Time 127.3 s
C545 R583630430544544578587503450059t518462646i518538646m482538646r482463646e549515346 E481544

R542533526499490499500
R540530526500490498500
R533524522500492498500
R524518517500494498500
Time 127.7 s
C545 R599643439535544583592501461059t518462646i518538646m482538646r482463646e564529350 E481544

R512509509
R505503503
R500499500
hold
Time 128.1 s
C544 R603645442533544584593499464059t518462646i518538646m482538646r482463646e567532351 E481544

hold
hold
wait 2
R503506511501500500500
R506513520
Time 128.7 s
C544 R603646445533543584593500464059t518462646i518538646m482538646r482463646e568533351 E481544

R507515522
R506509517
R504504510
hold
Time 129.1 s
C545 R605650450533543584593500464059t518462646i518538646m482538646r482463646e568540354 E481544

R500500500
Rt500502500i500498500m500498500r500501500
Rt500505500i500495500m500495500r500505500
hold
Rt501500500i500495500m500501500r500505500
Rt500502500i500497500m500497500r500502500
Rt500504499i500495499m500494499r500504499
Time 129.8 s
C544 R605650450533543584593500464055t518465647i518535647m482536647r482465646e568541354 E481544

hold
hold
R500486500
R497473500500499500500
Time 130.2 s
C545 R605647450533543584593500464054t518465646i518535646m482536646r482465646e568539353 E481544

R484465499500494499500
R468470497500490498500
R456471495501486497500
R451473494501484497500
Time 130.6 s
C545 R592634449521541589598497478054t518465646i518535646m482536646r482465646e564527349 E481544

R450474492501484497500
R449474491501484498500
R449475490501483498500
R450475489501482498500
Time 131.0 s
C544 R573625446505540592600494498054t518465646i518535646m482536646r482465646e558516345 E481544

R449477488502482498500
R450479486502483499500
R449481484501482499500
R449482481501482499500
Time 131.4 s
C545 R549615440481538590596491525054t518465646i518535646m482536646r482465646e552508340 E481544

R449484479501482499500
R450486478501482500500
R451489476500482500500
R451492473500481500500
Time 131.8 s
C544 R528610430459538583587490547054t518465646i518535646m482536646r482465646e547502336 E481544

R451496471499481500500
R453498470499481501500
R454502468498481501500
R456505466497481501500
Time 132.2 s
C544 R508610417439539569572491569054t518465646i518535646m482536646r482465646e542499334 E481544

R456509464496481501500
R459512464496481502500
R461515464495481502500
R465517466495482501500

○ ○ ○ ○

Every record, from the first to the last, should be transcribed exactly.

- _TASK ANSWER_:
Time 127.3 s
C545 R583630430544544578587503450059t518462646i518538646m482538646r482463646e549515346 E481544

R542533526499490499500
R540530526500490498500
R533524522500492498500
R524518517500494498500
Time 127.7 s
C545 R599643439535544583592501461059t518462646i518538646m482538646r482463646e564529350 E481544

R512509509
R505503503
R500499500
hold
Time 128.1 s
C544 R603645442533544584593499464059t518462646i518538646m482538646r482463646e567532351 E481544

hold
hold
wait 2
R503506511501500500500
R506513520
Time 128.7 s
C544 R603646445533543584593500464059t518462646i518538646m482538646r482463646e568533351 E481544

R507515522
R506509517
R504504510
hold
Time 129.1 s
C545 R605650450533543584593500464059t518462646i518538646m482538646r482463646e568540354 E481544

R500500500
Rt500502500i500498500m500498500r500501500
Rt500505500i500495500m500495500r500505500
hold
Rt501500500i500495500m500501500r500505500
Rt500502500i500497500m500497500r500502500
Rt500504499i500495499m500494499r500504499
Time 129.8 s
C544 R605650450533543584593500464055t518465647i518535647m482536647r482465646e568541354 E481544

hold
hold
R500486500
R497473500500499500500
Time 130.2 s
C545 R605647450533543584593500464054t518465646i518535646m482536646r482465646e568539353 E481544

R484465499500494499500
R468470497500490498500
R456471495501486497500
R451473494501484497500
Time 130.6 s
C545 R592634449521541589598497478054t518465646i518535646m482536646r482465646e564527349 E481544

R450474492501484497500
R449474491501484498500
R449475490501483498500
R450475489501482498500
Time 131.0 s
C544 R573625446505540592600494498054t518465646i518535646m482536646r482465646e558516345 E481544

R449477488502482498500
R450479486502483499500
R449481484501482499500
R449482481501482499500
Time 131.4 s
C545 R549615440481538590596491525054t518465646i518535646m482536646r482465646e552508340 E481544

R449484479501482499500
R450486478501482500500
R451489476500482500500
R451492473500481500500
Time 131.8 s
C544 R528610430459538583587490547054t518465646i518535646m482536646r482465646e547502336 E481544

R451496471499481500500
R453498470499481501500
R454502468498481501500
R456505466497481501500
Time 132.2 s
C544 R508610417439539569572491569054t518465646i518535646m482536646r482465646e542499334 E481544

R456509464496481501500
R459512464496481502500
R461515464495481502500
R465517466495482501500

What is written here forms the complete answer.